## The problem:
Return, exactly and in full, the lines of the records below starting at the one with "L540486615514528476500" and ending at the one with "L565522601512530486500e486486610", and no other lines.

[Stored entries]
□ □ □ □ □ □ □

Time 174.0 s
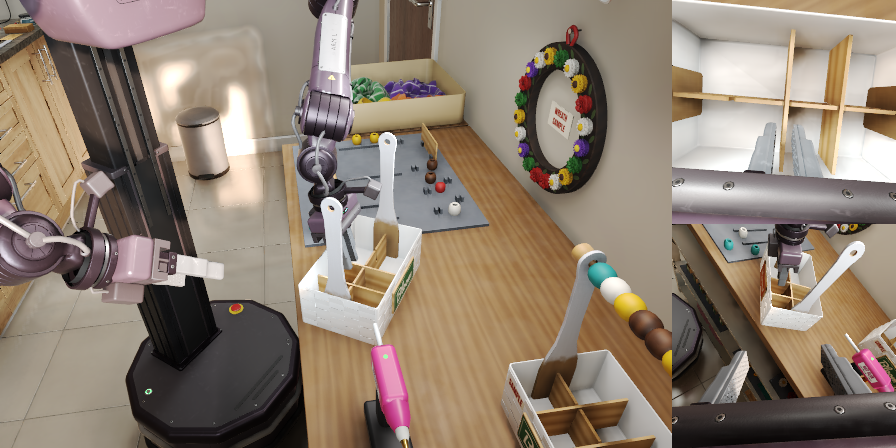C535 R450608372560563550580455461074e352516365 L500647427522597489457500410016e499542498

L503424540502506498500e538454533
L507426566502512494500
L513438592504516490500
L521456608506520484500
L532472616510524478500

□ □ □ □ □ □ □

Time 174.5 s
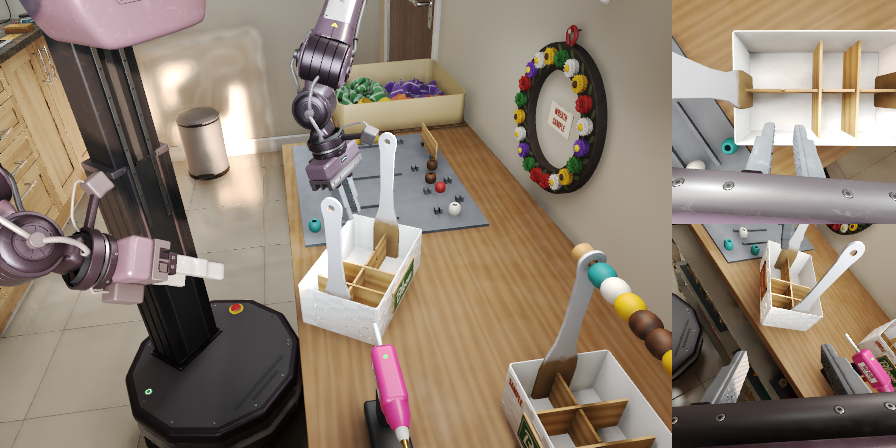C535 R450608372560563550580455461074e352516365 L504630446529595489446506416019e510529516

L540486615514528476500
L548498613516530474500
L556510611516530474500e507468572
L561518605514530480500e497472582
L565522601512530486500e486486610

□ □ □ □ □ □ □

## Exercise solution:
L540486615514528476500
L548498613516530474500
L556510611516530474500e507468572
L561518605514530480500e497472582
L565522601512530486500e486486610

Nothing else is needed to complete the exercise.